Understanding "Hardening"
This research introduced me to the concept of system hardening — a term I'd heard but never deeply understood.
Hardening means reducing a system's attack surface and increasing resilience by:
- Removing unnecessary services, software, and features
- Configuring components with minimum necessary privileges
- Implementing additional security controls
- Making exploitation harder, even when vulnerabilities exist
Practical Hardening for Embedded Linux
Instead of switching to OpenBSD, you can harden Debian/Linux significantly.
Minimize Attack Surface
- Install only necessary packages (50–100 vs. 500+ in stock Debian)
- Disable unused services
- Remove unnecessary kernel modules
Least Privilege
- Run applications as dedicated non-root users
- Use Linux capabilities for specific privileges
- Implement AppArmor or SELinux for mandatory access control
Defense in Depth
- Configure firewalls even on "trusted" networks
- Use read-only root filesystems
- Encrypt sensitive data at rest
- Implement secure boot
Kernel Hardening
- Enable ASLR, stack protection, and other security features
- Restrict kernel features after boot
- Use seccomp to limit system calls
Network Security
- Strong authentication (SSH keys, certificates)
- Encrypt all communications
- Network segmentation for IoT devices
OpenBSD vs. Hardening
The key difference: OpenBSD ships hardened by default. Linux distributions start general-purpose — you must harden them. OpenBSD leaves less room for configuration mistakes, but Linux gives you the flexibility and hardware support needed for most embedded work.
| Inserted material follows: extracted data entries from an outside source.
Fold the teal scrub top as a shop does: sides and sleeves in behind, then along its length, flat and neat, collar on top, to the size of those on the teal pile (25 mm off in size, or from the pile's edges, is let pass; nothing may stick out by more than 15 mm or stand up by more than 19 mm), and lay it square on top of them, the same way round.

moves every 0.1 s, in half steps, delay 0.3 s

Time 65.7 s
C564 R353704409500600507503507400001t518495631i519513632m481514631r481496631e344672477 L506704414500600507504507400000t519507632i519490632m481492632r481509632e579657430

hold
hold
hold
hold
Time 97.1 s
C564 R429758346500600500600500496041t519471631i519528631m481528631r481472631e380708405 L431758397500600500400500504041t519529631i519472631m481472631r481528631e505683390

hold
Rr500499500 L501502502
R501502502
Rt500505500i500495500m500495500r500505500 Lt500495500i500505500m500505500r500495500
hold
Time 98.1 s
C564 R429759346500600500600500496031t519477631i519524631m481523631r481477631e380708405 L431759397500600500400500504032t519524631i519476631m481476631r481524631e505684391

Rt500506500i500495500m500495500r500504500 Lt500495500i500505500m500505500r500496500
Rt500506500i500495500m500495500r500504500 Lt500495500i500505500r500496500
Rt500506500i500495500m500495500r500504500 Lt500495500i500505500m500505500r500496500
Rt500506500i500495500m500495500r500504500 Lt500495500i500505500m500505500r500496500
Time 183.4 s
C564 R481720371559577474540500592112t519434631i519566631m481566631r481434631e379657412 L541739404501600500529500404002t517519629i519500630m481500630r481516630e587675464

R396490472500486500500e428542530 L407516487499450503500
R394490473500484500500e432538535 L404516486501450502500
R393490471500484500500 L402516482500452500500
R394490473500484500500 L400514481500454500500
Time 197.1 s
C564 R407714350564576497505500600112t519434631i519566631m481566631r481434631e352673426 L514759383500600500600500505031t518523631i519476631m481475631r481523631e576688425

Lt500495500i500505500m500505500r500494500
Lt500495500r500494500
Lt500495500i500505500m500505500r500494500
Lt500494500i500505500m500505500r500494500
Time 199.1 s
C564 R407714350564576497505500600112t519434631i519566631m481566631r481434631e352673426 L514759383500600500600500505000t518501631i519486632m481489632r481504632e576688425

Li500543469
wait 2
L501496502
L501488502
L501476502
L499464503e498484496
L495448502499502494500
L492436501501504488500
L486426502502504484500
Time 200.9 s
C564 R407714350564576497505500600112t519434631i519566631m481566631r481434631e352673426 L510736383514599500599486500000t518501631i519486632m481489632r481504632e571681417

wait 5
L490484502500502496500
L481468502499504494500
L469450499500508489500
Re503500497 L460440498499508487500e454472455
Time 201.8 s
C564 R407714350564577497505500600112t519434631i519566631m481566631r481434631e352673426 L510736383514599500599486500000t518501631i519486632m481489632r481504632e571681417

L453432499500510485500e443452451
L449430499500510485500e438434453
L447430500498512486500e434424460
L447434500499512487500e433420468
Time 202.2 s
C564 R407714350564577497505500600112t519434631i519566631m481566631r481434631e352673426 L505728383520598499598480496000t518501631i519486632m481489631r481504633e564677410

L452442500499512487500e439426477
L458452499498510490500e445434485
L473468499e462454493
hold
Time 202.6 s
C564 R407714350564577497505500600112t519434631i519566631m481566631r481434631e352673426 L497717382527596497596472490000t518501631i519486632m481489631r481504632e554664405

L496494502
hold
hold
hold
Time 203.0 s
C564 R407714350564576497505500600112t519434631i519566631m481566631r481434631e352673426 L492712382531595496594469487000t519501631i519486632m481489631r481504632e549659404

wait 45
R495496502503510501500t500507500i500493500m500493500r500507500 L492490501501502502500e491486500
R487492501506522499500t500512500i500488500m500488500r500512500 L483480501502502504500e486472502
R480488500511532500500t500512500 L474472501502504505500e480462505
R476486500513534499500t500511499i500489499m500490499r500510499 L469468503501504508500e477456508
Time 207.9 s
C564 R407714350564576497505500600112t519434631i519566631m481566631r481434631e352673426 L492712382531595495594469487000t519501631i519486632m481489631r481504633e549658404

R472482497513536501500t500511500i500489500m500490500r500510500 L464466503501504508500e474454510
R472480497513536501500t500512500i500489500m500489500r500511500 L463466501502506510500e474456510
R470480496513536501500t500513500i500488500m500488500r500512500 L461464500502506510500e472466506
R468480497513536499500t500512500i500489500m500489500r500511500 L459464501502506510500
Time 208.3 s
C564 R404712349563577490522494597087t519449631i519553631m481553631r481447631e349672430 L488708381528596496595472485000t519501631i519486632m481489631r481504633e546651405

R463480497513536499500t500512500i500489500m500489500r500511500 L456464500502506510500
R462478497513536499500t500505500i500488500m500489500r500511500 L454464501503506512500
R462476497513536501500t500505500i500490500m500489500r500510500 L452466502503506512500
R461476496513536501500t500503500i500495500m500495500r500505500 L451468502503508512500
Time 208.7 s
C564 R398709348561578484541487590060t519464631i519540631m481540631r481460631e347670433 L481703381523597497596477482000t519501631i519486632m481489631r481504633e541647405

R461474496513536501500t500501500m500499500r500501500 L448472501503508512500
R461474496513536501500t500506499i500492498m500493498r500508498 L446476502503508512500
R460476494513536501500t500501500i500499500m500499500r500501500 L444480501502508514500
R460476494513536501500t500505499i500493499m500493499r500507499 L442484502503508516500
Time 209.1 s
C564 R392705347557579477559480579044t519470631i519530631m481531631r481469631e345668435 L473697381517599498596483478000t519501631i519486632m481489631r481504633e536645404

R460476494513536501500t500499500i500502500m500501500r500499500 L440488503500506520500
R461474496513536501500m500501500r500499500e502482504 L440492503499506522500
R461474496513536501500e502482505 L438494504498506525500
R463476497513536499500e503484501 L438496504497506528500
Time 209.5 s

Where BSD Makes Sense for IoT/Embedded
Despite limitations, BSD has viable embedded use cases:
Gateway/Edge Devices — If building on x86/x64 or well-supported ARM, OpenBSD offers excellent security for aggregation points.
Industrial Controllers — x86/x64 embedded systems benefit from OpenBSD's security and stability for long-lived equipment.
Backend Infrastructure — Servers collecting IoT data can absolutely run BSD with security advantages.
Exploration and Learning — NetBSD's portability focus offers valuable lessons in embedded systems design.
My Takeaway
For IoT/embedded work, hardened Linux (particularly Debian, given my background) remains the practical choice. Hardware support, vendor BSPs, and ecosystem advantages are simply too significant to ignore.
However, exploring BSD systems taught me:
- Security by design is a matter of discipline — OpenBSD's approach informs better practices regardless of OS choice
- Integrated systems have advantages — BSD's cohesive development model offers lessons for embedded systems architecture
- Hardening is essential — Understanding and implementing proper system hardening is critical for IoT security
- Trade-offs are real — Every architectural choice involves balancing security, compatibility, support, and complexity
If you're in embedded/IoT, I'd recommend:
- Stay with Linux for hardware compatibility
- Learn hardening principles (BSD is a great teacher here)
- Standardize your hardening approach across projects
- Consider BSD for specific use cases where hardware support aligns
The best security comes not from switching operating systems, but from understanding security principles deeply and applying them consistently — regardless of your platform choice.
What's your experience with BSD or system hardening in embedded applications? I'd love to hear perspectives from others working in this space.